Archaeologists in the Amazon have discovered a series of “lost cities” that have flourished for thousands of years, the results of which were published Thursday in the journal Science.
Laser images have revealed an intricate network of roads, districts, and gardens as complex as those built by the Maya civilization.
Traces of the city were first noticed more than 20 years ago by archaeologist Stephane Rostain of France's National Center for Scientific Research (CNRS), but “I didn't have a complete overview of the area,” he told Science. Told.
A new laser mapping technology called LIDAR helped researchers see through forest cover and map new details of mounds and structures in Ecuador's Upano Valley settlement.
The images reveal a geometric pattern of more than 6,000 platforms connected by roads, intertwined with the agricultural landscape and river drainage channels of an urban farming civilization in the eastern foothills of the Andes.

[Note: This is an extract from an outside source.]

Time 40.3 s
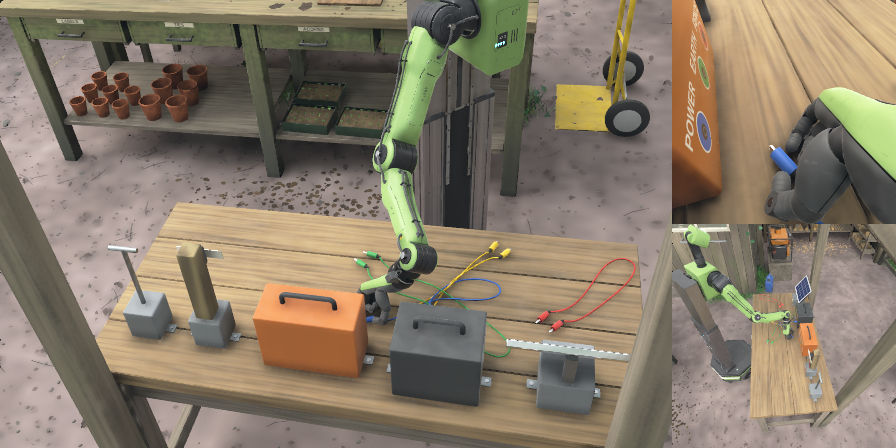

“It was the Valley of the Lost City. It's unbelievable,” Rostain, who is leading the investigation at CNRS, told The Associated Press.
These sites were built and inhabited by the Upano people between about 500 BC and 300-600 AD, but the size of their population is not yet known.
The research team found five large settlements and 10 smaller settlements with housing and ceremonial buildings across 116 square miles of the valley. Its size is comparable to other major ruins. For example, the core area of ​​Quilamope, one of the settlements, is as large as the Giza Plateau in Egypt or the main thoroughfare of Teotihuacan in Mexico.
The landscape of Upano societies may be comparable to Mayan “garden cities,” where homes were surrounded by farmland and most of the food consumed by residents was grown in the city, the authors write in Science. Told.
Co-author Fernando Mejia, an archaeologist at the Pontifical University of Ecuador, said the discovery of Upano was so far only the “tip of the iceberg” of what could be discovered in the Ecuadorian Amazon.
The Amazon is considered the world's most dangerous forest, home to dense towering trees, tangled vines, hostile wildlife, and poisonous insects. Archaeologists believed it was primarily suitable for hunter-gatherers, but inhospitable to complex civilizations.
But over the past two decades, scientists have discovered evidence of human habitation, including mounds, hillforts, and pyramids, in the Amazon River from Bolivia to Brazil.
The newly mapped city in the Upano Valley is 1,000 years older than previous discoveries, including the Bolivian Amazonian society Llanos de Mojos. The discovery shattered what scientists previously believed about civilizations in the Amazon rainforest.
And the details of the cultures of these two places are only just beginning to emerge.
German researcher Carla Jaimes Betancourt, an expert on Llanos de Mojos, told Science that the people of both Upano Valley and Llanos de Mojos were farmers. They built roads, canals, and large public and ceremonial buildings. But “we're just beginning to understand how these cities functioned, their populations, who they traded with, how their societies were governed, etc.” she said.
Rostain emphasized how much remains to be revealed. “We say 'Amazonia,' but we should say 'Amazonia' to capture the diversity of ancient cultures in this region,” he says.
“The Amazon has always had an incredibly diverse range of people and settlements, and there is not just one way of life,” he added. “We're still learning more about them.”